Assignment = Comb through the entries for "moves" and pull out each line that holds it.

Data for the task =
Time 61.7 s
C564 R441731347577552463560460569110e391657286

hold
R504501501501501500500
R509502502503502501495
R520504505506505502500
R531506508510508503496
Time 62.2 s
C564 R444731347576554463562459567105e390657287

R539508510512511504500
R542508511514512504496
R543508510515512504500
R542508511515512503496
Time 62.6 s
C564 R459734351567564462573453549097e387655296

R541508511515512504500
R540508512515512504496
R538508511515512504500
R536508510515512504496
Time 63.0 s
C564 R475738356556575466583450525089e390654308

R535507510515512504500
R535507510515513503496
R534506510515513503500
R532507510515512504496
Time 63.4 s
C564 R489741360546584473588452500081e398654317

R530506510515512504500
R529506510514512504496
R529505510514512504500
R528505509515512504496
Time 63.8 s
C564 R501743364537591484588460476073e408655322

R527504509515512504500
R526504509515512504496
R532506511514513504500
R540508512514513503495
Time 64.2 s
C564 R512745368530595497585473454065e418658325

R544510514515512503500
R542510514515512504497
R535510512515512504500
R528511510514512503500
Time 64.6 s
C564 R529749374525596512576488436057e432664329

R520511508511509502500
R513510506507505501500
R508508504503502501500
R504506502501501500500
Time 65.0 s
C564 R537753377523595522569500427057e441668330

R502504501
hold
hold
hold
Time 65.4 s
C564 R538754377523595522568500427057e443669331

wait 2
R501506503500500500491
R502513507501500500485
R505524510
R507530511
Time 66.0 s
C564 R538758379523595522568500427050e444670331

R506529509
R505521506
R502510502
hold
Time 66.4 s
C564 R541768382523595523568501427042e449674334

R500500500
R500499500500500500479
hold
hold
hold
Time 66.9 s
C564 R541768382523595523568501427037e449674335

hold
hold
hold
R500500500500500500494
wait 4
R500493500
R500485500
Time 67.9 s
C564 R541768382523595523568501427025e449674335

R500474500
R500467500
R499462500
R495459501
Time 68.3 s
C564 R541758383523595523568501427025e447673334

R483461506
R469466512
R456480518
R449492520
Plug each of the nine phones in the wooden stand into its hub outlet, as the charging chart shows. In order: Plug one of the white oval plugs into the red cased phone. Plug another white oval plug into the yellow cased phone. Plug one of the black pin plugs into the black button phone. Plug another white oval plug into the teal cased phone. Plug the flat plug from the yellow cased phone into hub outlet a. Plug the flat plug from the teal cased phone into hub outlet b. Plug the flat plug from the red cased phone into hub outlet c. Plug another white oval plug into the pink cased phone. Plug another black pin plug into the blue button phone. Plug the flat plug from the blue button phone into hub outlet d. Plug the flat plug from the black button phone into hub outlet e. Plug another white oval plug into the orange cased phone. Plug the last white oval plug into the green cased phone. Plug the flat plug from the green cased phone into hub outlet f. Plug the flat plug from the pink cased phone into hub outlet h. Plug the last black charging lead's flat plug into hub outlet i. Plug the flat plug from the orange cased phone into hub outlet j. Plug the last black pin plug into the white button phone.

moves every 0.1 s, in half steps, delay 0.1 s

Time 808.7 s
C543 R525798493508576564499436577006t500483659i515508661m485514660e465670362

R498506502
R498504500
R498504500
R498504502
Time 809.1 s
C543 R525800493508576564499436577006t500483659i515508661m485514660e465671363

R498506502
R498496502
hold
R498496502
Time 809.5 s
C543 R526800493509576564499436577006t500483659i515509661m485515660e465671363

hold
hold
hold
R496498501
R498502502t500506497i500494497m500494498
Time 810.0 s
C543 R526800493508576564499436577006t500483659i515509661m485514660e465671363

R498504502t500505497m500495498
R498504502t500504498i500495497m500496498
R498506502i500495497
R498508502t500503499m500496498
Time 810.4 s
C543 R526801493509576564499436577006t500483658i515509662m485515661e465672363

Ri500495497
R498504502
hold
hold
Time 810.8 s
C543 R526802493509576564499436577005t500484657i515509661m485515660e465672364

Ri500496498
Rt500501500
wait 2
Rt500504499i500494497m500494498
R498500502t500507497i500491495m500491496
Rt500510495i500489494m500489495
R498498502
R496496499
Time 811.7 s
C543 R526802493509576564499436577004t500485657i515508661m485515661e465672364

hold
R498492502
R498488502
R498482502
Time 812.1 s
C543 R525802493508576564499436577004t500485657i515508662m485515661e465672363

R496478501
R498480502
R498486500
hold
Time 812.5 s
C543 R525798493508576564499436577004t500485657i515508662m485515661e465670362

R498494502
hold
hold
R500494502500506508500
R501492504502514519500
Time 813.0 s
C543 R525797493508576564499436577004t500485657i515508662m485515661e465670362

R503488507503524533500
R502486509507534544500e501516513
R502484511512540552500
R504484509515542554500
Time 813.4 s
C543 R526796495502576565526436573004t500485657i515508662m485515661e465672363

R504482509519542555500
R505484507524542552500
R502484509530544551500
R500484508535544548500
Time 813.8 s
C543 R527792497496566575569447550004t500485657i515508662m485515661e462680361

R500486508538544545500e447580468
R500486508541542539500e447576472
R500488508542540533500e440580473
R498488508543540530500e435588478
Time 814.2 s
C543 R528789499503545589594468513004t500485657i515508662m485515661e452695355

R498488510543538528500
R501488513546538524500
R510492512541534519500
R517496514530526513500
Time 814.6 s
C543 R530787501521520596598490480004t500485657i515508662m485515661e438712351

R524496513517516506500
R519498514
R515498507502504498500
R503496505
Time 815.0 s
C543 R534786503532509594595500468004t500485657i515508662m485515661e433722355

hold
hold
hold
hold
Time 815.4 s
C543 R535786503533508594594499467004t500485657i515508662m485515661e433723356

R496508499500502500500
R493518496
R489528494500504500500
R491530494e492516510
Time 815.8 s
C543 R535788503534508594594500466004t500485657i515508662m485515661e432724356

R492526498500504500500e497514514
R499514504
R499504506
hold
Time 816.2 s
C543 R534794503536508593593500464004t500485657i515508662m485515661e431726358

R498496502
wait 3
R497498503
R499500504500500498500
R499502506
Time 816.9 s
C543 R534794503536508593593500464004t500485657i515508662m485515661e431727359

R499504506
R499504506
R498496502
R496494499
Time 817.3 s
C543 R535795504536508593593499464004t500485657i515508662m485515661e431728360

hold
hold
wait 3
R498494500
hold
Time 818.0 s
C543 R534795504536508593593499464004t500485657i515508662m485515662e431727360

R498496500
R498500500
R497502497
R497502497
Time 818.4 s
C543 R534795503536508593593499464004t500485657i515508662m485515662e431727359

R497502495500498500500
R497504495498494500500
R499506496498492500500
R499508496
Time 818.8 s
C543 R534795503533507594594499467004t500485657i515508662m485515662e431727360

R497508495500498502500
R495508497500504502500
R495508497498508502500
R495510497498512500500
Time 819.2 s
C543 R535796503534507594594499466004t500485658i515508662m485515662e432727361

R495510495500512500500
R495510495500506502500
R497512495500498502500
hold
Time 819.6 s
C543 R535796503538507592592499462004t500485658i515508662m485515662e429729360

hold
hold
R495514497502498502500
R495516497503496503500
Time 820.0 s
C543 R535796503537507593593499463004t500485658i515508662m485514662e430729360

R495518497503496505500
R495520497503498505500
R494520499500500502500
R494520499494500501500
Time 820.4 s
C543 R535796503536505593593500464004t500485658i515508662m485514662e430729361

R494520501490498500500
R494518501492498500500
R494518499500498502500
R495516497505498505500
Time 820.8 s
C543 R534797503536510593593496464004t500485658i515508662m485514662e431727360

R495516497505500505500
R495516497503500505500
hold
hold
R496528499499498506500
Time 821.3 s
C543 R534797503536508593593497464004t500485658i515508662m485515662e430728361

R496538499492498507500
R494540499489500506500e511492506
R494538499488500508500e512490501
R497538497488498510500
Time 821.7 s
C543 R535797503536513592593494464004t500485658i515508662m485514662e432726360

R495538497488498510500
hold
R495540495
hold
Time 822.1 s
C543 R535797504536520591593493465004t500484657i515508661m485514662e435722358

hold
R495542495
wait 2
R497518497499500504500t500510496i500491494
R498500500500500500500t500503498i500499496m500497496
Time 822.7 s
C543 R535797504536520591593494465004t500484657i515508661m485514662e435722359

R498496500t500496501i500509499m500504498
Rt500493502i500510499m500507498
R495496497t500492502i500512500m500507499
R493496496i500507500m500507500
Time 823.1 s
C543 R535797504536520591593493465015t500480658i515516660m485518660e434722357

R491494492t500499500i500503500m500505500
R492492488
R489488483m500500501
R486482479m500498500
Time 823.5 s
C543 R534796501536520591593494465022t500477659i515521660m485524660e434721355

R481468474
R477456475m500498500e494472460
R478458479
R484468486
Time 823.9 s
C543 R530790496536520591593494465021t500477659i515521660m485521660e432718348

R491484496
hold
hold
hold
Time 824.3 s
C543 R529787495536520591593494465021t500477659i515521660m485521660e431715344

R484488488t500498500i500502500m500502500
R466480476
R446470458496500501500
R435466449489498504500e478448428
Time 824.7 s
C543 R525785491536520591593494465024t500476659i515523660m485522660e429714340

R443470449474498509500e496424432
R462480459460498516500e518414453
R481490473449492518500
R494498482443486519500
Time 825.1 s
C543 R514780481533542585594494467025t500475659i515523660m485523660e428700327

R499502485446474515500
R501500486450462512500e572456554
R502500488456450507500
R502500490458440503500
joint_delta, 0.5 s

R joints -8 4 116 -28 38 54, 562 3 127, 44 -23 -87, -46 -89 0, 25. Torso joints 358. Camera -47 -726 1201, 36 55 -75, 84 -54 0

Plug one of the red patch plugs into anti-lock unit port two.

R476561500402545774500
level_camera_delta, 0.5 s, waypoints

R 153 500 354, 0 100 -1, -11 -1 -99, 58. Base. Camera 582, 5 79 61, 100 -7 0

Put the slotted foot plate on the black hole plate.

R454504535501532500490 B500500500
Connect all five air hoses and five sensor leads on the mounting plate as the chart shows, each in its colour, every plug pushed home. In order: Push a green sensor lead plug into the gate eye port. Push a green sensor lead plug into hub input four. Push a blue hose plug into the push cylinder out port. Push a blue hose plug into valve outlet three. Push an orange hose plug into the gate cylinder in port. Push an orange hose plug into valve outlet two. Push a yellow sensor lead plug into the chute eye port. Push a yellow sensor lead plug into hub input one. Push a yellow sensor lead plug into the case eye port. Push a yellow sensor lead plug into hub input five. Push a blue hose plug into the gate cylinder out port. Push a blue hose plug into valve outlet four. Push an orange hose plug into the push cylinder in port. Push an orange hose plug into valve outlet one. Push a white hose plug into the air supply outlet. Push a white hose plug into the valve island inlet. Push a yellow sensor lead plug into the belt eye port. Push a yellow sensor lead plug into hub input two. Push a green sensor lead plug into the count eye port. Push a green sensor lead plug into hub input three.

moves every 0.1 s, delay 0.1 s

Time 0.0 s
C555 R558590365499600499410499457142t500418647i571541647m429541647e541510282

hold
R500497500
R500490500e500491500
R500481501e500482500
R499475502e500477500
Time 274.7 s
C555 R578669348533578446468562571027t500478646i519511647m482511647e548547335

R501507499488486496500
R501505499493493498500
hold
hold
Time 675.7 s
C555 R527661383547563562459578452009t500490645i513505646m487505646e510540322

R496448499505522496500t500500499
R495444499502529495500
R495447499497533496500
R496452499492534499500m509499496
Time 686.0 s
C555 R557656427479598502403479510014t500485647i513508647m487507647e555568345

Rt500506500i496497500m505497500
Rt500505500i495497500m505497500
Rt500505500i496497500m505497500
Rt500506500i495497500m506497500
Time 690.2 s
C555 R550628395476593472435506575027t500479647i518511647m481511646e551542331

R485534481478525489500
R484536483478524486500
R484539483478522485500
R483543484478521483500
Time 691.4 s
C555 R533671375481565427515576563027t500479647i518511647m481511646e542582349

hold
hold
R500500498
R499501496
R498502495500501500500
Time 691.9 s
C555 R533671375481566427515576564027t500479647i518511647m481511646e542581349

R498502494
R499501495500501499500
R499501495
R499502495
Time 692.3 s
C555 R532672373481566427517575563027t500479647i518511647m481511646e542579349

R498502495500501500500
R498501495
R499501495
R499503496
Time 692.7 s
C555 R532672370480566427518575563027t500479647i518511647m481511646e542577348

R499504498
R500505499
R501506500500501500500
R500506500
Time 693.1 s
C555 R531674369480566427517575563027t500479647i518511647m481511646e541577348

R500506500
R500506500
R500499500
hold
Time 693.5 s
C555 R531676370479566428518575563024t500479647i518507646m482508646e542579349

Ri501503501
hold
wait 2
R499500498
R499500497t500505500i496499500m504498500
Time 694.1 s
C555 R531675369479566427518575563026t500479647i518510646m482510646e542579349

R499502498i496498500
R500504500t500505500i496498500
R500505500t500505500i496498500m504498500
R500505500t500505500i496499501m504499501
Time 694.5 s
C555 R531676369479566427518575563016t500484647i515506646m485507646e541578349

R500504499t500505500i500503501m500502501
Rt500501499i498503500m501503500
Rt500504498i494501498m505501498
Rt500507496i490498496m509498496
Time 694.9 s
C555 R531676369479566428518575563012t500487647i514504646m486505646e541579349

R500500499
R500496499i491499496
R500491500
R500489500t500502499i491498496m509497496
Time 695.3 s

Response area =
moves every 0.1 s, in half steps, delay 0.1 s
moves every 0.1 s, delay 0.1 s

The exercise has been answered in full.